Se já existe execução bancária, a empresa pode discutir o valor cobrado nos embargos à execução ou por outro meio processual adequado. O objetivo é impedir que uma dívida inflada por tarifas, juros ou encargos seja usada para justificar bloqueios e penhoras maiores.

  • abatimento das tarifas indevidas no saldo da dívida;
  • compensação dos valores pagos a mais;
  • revisão do cálculo apresentado pelo banco;
  • limitação ou suspensão de medidas como bloqueio via SisbaJud e penhora de faturamento.

Imagine a empresa de Carla. Ela renegociou R$ 150.000,00, mas o termo incluiu R$ 2.500,00 como “tarifa de renegociação”, sem explicação anterior. Se o valor foi incorporado ao principal, os juros também passaram a incidir sobre esses R$ 2.500,00.

Para avaliar o caso, reúna o contrato original, a CCB ou instrumento equivalente, todos os aditivos, os extratos analíticos, os comprovantes de pagamento e as propostas trocadas com o banco.

Quais documentos comprovam a cobrança indevida?

Um contrato isolado raramente esclarece toda a operação. A análise precisa comparar o que foi oferecido, o que foi assinado e o que efetivamente apareceu na conta.

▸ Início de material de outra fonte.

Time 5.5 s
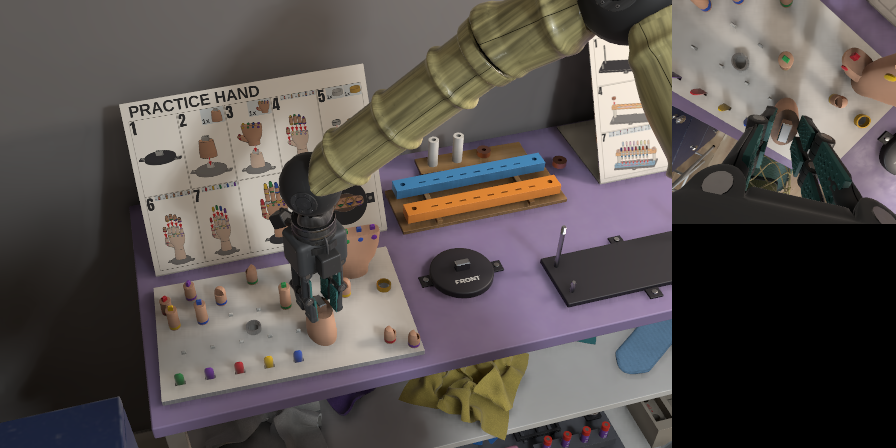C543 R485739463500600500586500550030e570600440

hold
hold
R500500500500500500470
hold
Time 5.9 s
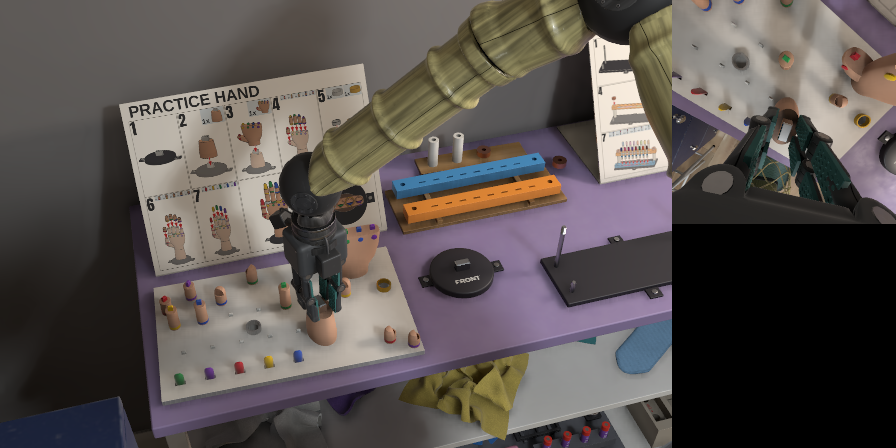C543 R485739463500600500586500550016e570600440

Documentos que você deve separar

  • contrato original de crédito, como CCB, conta garantida, capital de giro ou financiamento;
  • termos de renegociação e aditivos, inclusive versões que não foram assinadas;
  • extratos bancários analíticos da conta vinculada ao contrato;
  • comprovantes de débito automático e pagamentos de parcelas;
  • e-mails, mensagens de WhatsApp e propostas enviadas pelo gerente ou setor de cobrança;
  • relatórios do contador sobre o impacto da dívida no caixa.

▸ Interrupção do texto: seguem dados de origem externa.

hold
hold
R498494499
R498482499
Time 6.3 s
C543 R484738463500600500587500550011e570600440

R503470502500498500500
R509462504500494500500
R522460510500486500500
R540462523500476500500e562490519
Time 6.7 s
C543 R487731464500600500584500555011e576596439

Como organizar a planilha da dívida

Crie uma linha para cada lançamento. Inclua a data, a descrição do extrato, o valor, o saldo anterior e o saldo posterior à cobrança.

Por exemplo: em 10/03, o saldo era de R$ 148.000,00. Em 12/03, apareceu uma tarifa de “renegociação” de R$ 2.500,00, elevando o saldo para R$ 150.500,00. Se o banco calculou juros sobre esse novo valor, a planilha deve mostrar também o custo adicional produzido pela tarifa.

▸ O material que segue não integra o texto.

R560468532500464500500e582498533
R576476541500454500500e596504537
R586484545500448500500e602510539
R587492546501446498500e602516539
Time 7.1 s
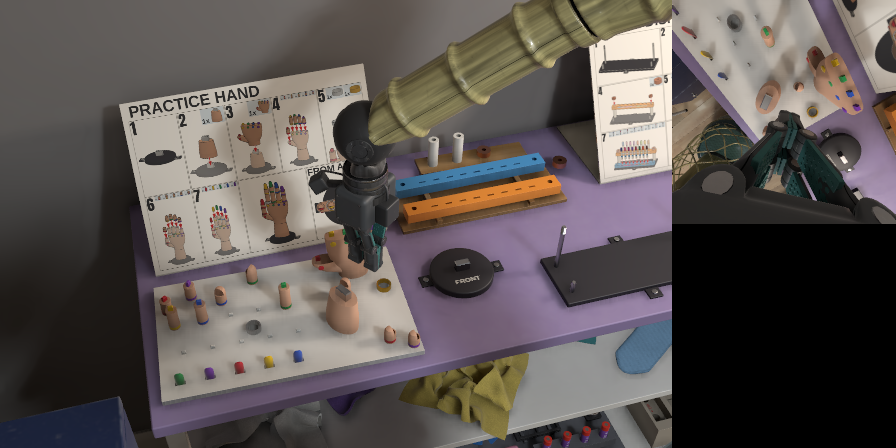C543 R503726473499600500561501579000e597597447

Na apuração, podem entrar o principal cobrado indevidamente, a correção monetária e os juros moratórios, conforme o pedido formulado e o entendimento aplicável ao caso.

Mensagens do gerente podem ajudar?

Sim. Se o gerente prometeu por WhatsApp uma renegociação “sem custo” e o documento final trouxe uma tarifa, a diferença entre a proposta e o contrato pode ser relevante.

  • guarde a conversa completa, não apenas uma captura isolada;
  • preserve e-mails com remetente, destinatário, data e horário;
  • compare a proposta comercial com o termo assinado;
  • solicite ao banco o extrato analítico e o demonstrativo atualizado da dívida.

Extrato resumido, planilha sem documentos de apoio e mensagens fora de contexto dificultam a conferência. O banco também deve ser provocado formalmente a explicar a origem de cada tarifa.

O que fazer antes de um bloqueio ou de uma penhora de faturamento?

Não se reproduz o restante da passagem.